“We are going home, Star,” she whispered as she led the pony out of the stable and yard to the road. “It will all depend on thee, thou dear thing! Do thy very best, for thee will have to get us there.”

CHAPTER XXII—FOR LOVE OF COUNTRY

“Our country’s welfare is our first concern: He who promotes that best, best proves his duty.” —Harvard’s Regulus.

Westward rode Peggy at a brisk pace. There were not many people stirring, the hour was so early. The few who were abroad merely glanced curiously after her, as she passed, without speaking. With a feeling of thankfulness she soon left the deserted streets, and, passing the college with its broad campus of green where the golden buttercups seemed to wave a cheerful greeting, increased her speed as she reached the cleared space of the road which stretched bare and dusty between the town and the forest.

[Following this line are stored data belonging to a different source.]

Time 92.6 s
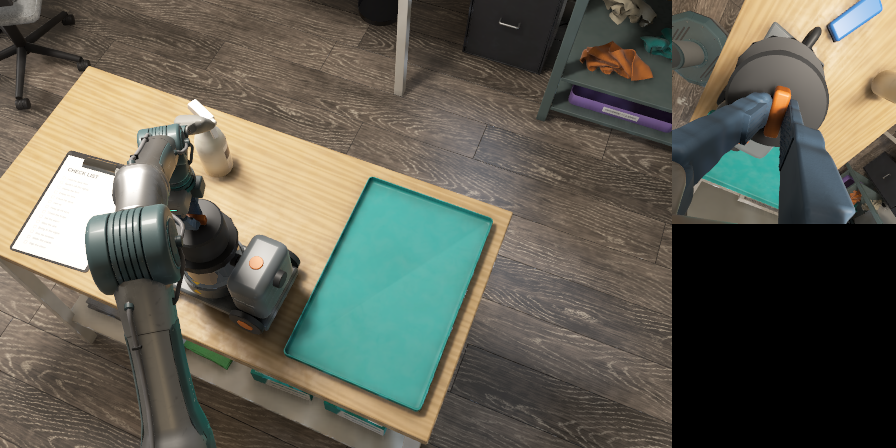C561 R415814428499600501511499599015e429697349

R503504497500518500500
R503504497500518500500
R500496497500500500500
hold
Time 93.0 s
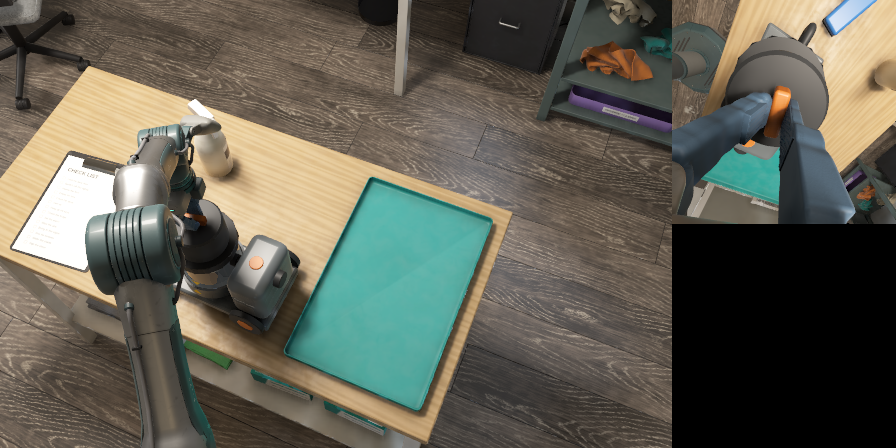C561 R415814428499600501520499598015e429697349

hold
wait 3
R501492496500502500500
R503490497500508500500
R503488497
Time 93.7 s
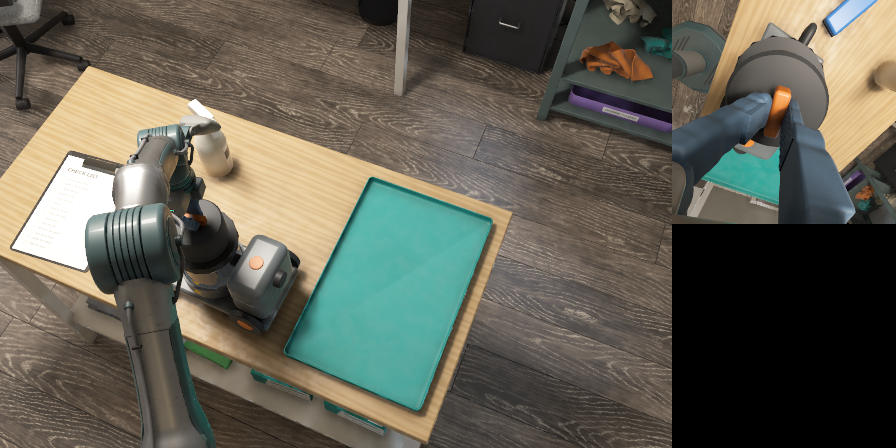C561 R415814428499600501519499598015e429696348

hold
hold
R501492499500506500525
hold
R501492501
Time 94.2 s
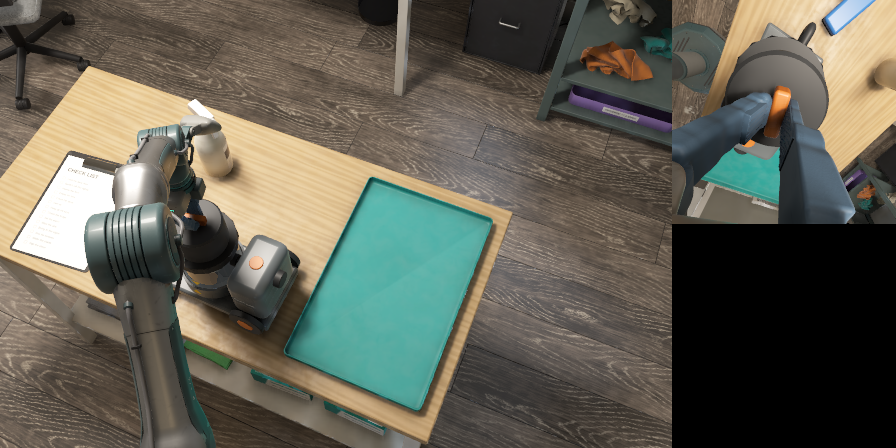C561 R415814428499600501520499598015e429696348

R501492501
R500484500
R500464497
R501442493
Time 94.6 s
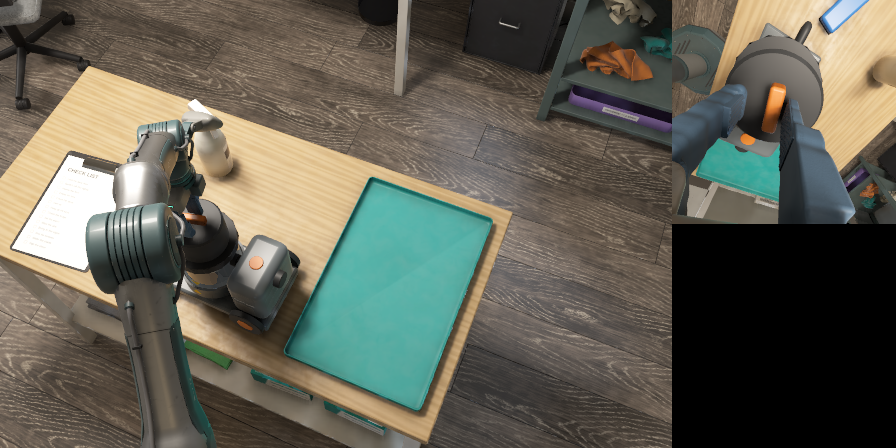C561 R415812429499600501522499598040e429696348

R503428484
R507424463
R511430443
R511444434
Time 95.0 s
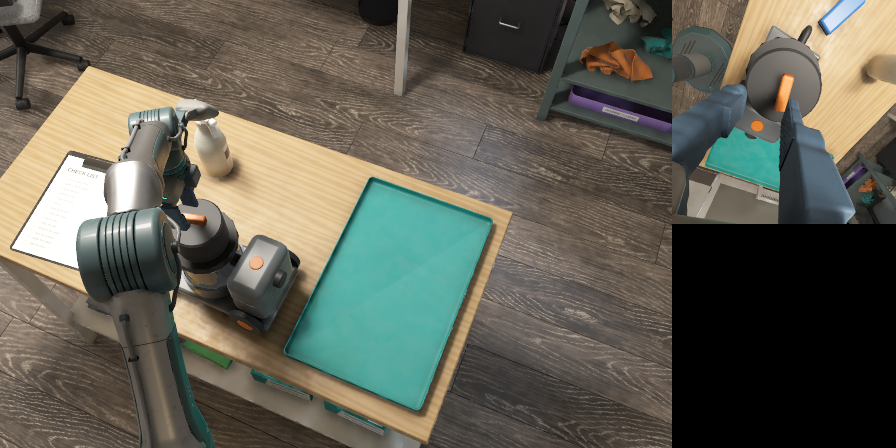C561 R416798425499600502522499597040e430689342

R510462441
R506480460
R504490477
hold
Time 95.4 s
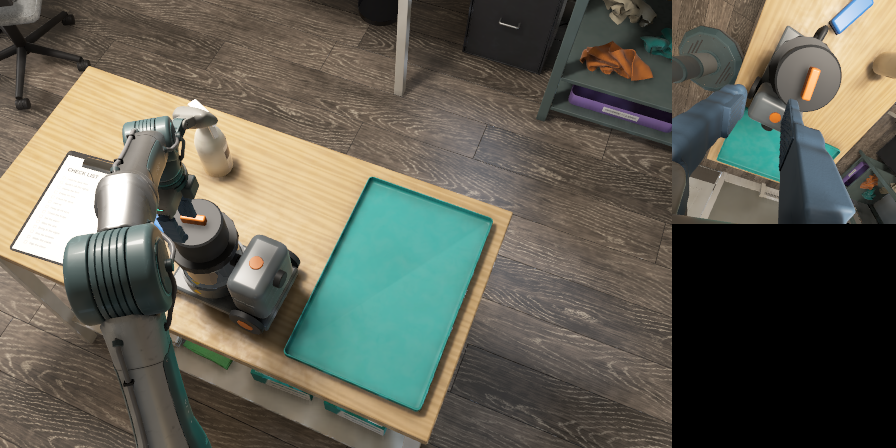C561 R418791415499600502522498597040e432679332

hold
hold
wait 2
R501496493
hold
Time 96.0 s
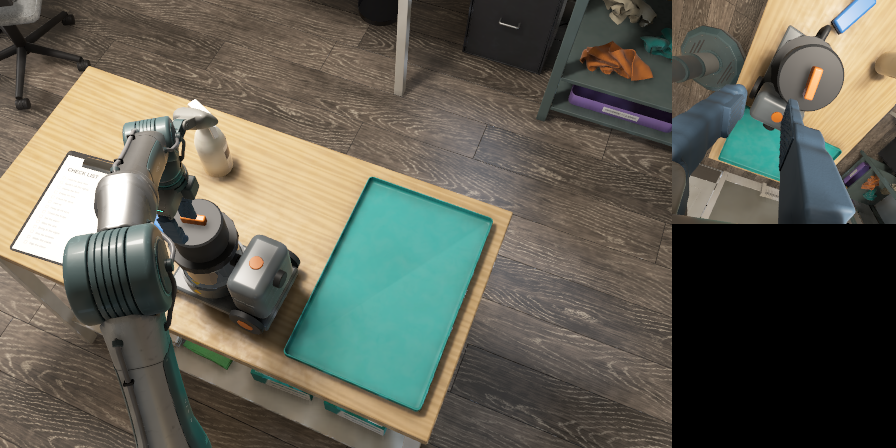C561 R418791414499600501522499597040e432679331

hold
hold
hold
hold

“At last we are started,” exulted the girl, drawing a deep breath as she entered the confines of the great woods. “We ought not to get lost if we follow the road, Star. And too I have been over every bit of it, and my diary will tell the places we went through in case I should forget. But first——” She pulled the pony into a walk; then, letting the reins hang loosely, drew forth a little white flag made of linen, and fastened it to the bridle.

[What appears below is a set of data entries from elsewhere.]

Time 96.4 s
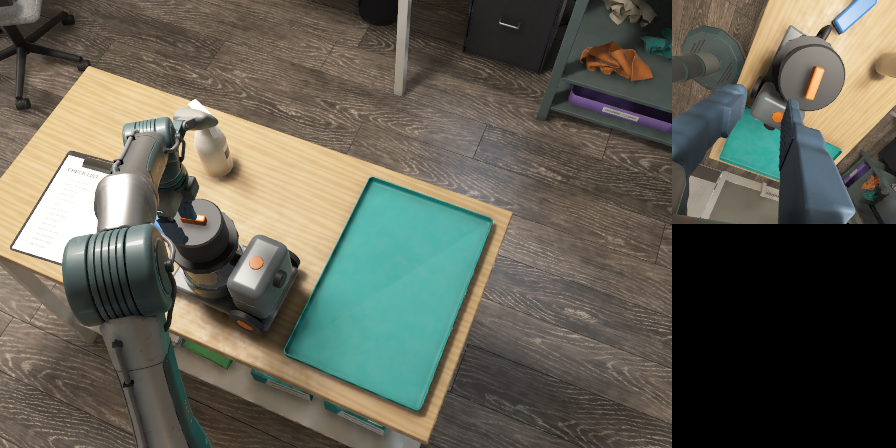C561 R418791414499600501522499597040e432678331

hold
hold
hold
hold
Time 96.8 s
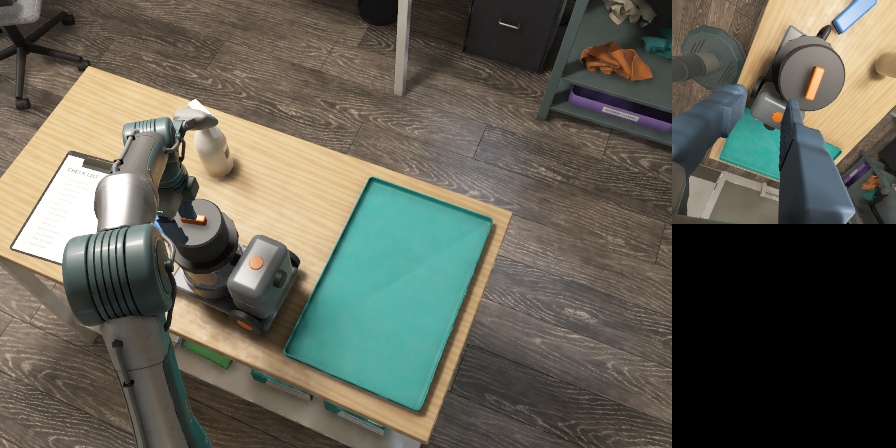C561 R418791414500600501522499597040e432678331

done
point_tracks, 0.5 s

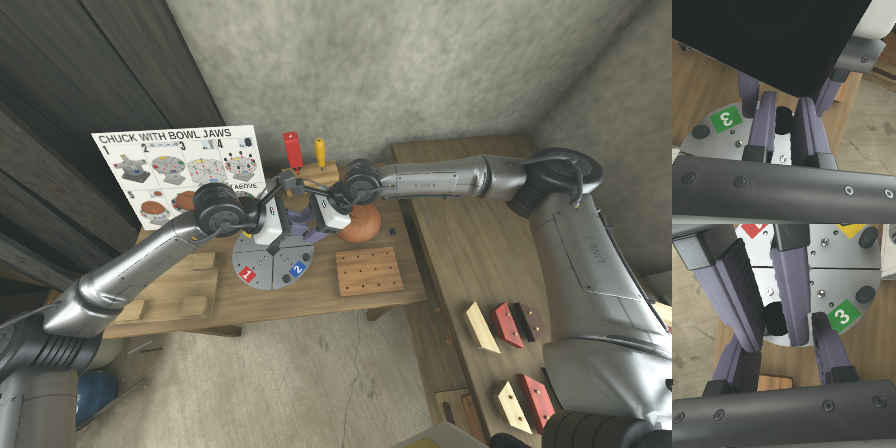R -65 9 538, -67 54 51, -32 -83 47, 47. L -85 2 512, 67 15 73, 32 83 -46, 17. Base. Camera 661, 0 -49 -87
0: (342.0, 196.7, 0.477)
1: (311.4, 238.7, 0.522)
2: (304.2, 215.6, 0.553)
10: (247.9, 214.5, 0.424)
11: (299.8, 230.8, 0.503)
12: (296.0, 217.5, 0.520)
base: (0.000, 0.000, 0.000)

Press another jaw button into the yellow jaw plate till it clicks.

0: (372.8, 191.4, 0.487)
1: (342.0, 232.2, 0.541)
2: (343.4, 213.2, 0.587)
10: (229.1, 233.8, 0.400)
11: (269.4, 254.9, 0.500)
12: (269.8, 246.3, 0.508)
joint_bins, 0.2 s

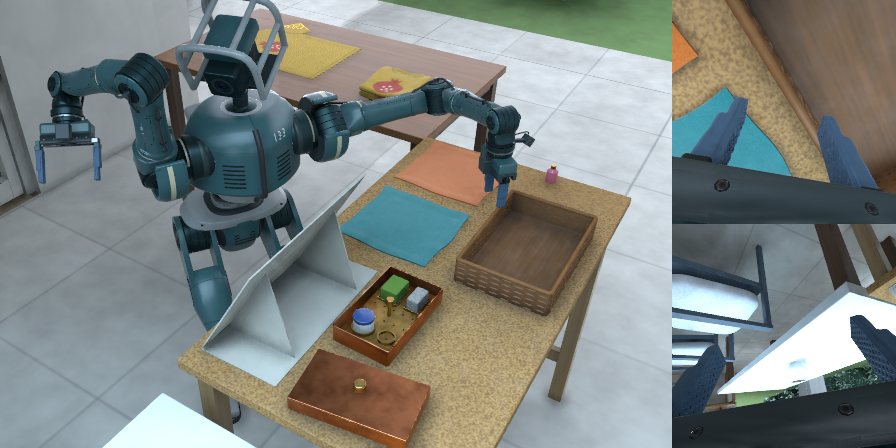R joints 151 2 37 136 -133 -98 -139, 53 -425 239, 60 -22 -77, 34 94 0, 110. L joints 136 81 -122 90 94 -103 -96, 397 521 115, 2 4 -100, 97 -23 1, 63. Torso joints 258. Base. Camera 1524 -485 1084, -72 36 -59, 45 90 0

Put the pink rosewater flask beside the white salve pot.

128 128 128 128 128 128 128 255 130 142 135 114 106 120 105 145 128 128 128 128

“Clifford said we could not get through without a flag,” she mused. “Well, that should show that we are non-combatants. And we do not wish harm to any; do we, Star?”

The forest was on every hand. The narrow road wound deviously under great trees of fir, and pines, and beech, shady, pleasant and cool. Suddenly there came a medley of bird notes from out of the woods; clear, sweet and inexpressibly joyous, the song of the mocking-bird. As the morning hours passed and Peggy found that she was still the only traveler upon the road, her spirits rose, and she became agreeably excited over the prospects of the journey.

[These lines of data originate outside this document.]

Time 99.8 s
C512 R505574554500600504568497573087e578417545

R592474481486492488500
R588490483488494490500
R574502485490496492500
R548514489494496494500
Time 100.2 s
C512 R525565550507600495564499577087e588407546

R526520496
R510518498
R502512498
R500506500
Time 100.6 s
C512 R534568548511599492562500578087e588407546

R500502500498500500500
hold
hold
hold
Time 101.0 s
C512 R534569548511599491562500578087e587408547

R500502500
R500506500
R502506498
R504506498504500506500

“We will ride hard, Star, until to-morrow night,” she cried catching at a fragrant trailer of wild grape that hung from an overarching tree. “To-morrow night should find us at Fredericksburg, if we go as fast as we did coming down in the cabriolet. And I know we can do that.”

And so, talking sometimes to Star as though the little mare understood, sometimes listening to the call of birds, the whirr of insects or the murmur of the wind in the tree tops, the day passed. It was drawing near nightfall when Peggy rode into New Castle, a small village on the Pamunkey River, tired but happy. She had not been molested and the first day was over. Peggy went immediately to the house where she had stopped with Nurse Johnson on the way down.

There were no signs of the British, she was told at this place. It was rumored that the Marquis de Lafayette had crossed the river further to the west on his way to join General Wayne. Peggy rejoiced at the news.